It is impossible for a sinful human to embody love perfectly—particularly when Christians use their spiritual gifts when the church meets together. But the gospel requires God’s holy people to mature in purity and unity; that is, Christians must mature in love. Love for one another is the mark of Jesus’ disciples (John 13:35). So Christians must grow to love others just as God unselfishly and sacrificially loves others (cf. John 3:16; 1 John 4:8–10, 19).
1If I speak in the tongues of men and of angels, but have not love, I am a noisy gong or a clanging cymbal. 2And if I have prophetic powers, and understand all mysteries and all knowledge, and if I have all faith, so as to remove mountains, but have not love, I am nothing. 3 If I give away all I have, and if I deliver up my body to be burned, but have not love, I gain nothing. 4Love is patient and kind; love does not envy or boast; it is not arrogant 5 or rude. It does not insist on its own way; it is not irritable or resentful; 6 it does not rejoice at wrongdoing, but rejoices with the truth. 7Love bears all things, believes all things, hopes all things, endures all things. 8Love never ends.

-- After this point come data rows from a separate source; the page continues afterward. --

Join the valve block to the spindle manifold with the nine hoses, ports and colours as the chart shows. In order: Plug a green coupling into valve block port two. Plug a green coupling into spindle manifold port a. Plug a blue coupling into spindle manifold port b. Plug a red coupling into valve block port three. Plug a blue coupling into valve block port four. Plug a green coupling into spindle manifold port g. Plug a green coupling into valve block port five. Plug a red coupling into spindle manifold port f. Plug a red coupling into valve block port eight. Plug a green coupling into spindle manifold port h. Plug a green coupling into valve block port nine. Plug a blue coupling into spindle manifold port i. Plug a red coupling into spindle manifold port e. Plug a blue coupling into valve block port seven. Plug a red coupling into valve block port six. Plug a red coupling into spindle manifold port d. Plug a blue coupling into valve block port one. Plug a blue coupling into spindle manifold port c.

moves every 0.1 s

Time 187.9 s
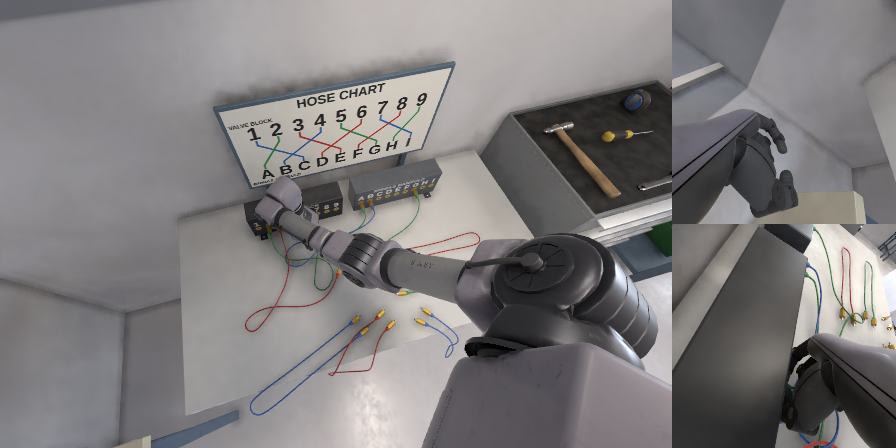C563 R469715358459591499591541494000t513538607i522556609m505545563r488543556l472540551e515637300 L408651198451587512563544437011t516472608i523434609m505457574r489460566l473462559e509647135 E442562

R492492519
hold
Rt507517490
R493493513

As for prophecies, they will pass away; as for tongues, they will cease; as for knowledge, it will pass away. 9For we know in part and we prophesy in part, 10but when the perfect comes, the partial will pass away. 11When I was a child, I spoke like a child, I thought like a child, I reasoned like a child. When I became a man, I gave up childish ways. 12For now we see in a mirror dimly, but then face to face. Now I know in part; then I shall know fully, even as I have been fully known. 13 So now faith, hope, and love abide, these three; but the greatest of these is love.
—1 Corinthians 13
The Way of Love
What Paul writes in 1 Corinthians 12 on spiritual gifts prepares the Corinthians for what follows. Paul directly addresses the specific problem in chapter 14: some Corinthians desire the gift of tongues more than the gift of prophecy. Prophecy is what Paul has in mind when he commands, “Earnestly desire the higher gifts,” that is, “the greater gifts” (NASB, NIV, CSB, NET), the gifts that most build up the church when the church meets together. To paraphrase: “You are earnestly desiring the gift of tongues, but you should earnestly desire more edifying gifts instead—like prophecy.” But before Paul directly addresses that problem, he shows the Corinthians “a still more excellent way”—namely, the way of love (ch. 13).
“Love” translates the Greek word agapē, “the quality of warm regard for and interest in another, esteem, affection, regard, love.”1 Paul begins with three illustrations of how superlatives without love equal nothing (1 Cor.13:1–3). Then he describes this essential love (1 Cor. 13:4–8a) and compares it to other gifts (1 Cor. 13:8b–13). Love is not a spiritual gift. It is essential for using spiritual gifts, and it is more important than spiritual gifts.
It is important to understand chapter 13 in its literary context. This passage is one of Paul’s most well known, especially verses 4–7 (“Love is patient and kind . . .”). If one looked at only some of Paul’s words in chapter 13, one might think this passage applies primarily to a marriage, an intimate relationship that requires love in order for it to function well. Because so many people have chosen to have this passage read during wedding ceremonies, a lot of people think this passage is referring to love between a husband and wife. While it applies indirectly to a marriage relationship, it applies most directly to the issue in chapters 1 Cor. 12–14. When the Corinthians first heard these words, they would not have thought, “Aww, how sweet. What beautiful, inspiring words!” They would have received Paul’s words as a verbal spanking: “Ouch!” The repentant might pray, “God, forgive us for being so unloving. The way we are acting is ugly, but the way of love is beautiful.”
The Corinthians were abusing the gift of tongues by wrongly elevating it as more important than other gifts. They were not using it to edify others. So Paul argues in chapter 12 that all of the diverse members of the unified body of Christ are important and that it is foolish to elevate certain gifts, such as speaking in tongues, over other gifts in importance.